Dagher was recently elected to the rank of Fellow in the AAAS, in recognition of her “distinguished contributions to improving K-12 science education through the study of representations of scientific epistemology in science curriculum and instruction across cultural contexts.” The AAAS is the world’s leading scientific society and publisher of the highly-influential journal Science. Dagher is one of just 16 education scholars elected as 2019 AAAS Fellows and was honored along with the other distinguished Fellows during the AAAS annual meeting in Seattle on February 15, 2020.

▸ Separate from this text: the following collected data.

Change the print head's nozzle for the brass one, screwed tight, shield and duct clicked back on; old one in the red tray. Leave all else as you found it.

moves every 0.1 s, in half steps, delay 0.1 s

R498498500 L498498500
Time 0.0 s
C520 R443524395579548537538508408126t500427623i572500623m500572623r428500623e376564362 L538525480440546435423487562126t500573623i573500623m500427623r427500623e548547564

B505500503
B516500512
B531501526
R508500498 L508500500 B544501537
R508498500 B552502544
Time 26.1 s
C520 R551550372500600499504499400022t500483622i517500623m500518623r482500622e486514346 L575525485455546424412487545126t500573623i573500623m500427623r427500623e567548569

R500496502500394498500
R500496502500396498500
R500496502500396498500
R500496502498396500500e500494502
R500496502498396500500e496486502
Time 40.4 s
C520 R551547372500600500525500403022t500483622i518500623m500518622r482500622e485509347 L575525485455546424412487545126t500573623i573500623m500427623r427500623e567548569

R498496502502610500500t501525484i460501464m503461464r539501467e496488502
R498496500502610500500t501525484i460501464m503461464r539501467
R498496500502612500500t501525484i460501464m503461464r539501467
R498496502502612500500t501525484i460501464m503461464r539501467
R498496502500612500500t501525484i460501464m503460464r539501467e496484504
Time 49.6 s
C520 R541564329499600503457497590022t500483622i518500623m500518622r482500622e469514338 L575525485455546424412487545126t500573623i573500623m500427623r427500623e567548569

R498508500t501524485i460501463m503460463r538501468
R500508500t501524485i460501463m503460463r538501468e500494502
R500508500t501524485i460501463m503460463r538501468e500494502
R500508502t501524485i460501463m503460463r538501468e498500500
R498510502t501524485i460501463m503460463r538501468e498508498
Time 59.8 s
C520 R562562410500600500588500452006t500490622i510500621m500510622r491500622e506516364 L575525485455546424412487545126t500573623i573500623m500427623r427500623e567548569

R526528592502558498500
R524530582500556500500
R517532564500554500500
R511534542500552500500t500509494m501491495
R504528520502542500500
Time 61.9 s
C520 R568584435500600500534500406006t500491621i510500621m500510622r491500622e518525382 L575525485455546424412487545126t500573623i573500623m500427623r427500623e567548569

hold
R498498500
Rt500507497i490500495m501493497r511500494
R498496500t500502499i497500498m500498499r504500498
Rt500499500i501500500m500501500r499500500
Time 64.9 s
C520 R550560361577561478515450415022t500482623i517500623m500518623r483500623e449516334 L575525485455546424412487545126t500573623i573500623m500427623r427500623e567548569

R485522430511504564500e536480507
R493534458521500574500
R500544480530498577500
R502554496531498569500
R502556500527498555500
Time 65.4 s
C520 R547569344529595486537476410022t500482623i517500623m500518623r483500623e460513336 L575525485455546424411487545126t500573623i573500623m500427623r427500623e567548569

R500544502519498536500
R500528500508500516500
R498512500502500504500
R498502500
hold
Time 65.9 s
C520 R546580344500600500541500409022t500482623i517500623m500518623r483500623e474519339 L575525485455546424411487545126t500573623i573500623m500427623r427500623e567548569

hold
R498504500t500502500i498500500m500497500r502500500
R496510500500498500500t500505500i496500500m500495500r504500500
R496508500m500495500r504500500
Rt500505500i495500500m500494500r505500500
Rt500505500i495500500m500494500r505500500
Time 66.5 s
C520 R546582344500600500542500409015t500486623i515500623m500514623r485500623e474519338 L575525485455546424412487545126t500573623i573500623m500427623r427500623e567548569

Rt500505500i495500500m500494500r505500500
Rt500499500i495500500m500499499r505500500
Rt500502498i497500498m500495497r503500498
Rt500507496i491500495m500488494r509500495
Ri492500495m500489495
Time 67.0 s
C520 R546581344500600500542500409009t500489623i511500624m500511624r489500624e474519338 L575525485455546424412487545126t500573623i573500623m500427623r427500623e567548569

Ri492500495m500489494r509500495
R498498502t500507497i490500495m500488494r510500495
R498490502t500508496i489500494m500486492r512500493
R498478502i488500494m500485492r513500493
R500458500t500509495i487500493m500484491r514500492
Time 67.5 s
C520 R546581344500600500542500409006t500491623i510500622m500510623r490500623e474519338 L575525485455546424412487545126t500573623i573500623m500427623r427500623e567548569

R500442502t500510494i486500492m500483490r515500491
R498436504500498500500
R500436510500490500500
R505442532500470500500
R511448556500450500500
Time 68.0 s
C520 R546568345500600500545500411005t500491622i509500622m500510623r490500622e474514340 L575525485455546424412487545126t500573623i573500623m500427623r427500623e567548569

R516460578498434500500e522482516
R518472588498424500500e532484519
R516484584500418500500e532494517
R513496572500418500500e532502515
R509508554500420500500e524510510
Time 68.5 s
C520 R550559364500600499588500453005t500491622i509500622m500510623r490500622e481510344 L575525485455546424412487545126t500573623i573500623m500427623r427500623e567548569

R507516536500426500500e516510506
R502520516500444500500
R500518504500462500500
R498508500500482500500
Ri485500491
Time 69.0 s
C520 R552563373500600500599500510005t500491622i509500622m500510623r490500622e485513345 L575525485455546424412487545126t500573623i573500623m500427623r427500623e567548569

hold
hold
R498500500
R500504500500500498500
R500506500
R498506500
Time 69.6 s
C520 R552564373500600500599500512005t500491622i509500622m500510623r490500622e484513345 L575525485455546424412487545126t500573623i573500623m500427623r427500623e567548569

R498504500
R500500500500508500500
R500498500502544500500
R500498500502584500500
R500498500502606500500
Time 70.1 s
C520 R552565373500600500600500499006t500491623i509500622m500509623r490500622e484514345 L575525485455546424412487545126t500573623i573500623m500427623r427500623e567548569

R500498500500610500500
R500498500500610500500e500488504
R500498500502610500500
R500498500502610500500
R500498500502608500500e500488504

“Science doesn’t happen in a vacuum,” says Dagher. “Students are taught that Galileo discovered this and Einstein discovered that, but they don’t see science as happening within communities of practice. Scientific knowledge is determined by scientists, and when we place our confidence in science, we’re not placing it in one person but rather in communities of experts who go through a systematic and rigorous process of gathering, analyzing, and discussing evidence.”
Dagher’s current scholarship examines teaching science for social justice, for helping students negotiate tensions between scientific understanding and their religious beliefs, and for supporting the public understanding of science.
“I feel very honored to be elected to this rank,” says Dagher. “It fuels my passion to continue to explore ways to make my work more effective and relevant to science educators and broader audiences.”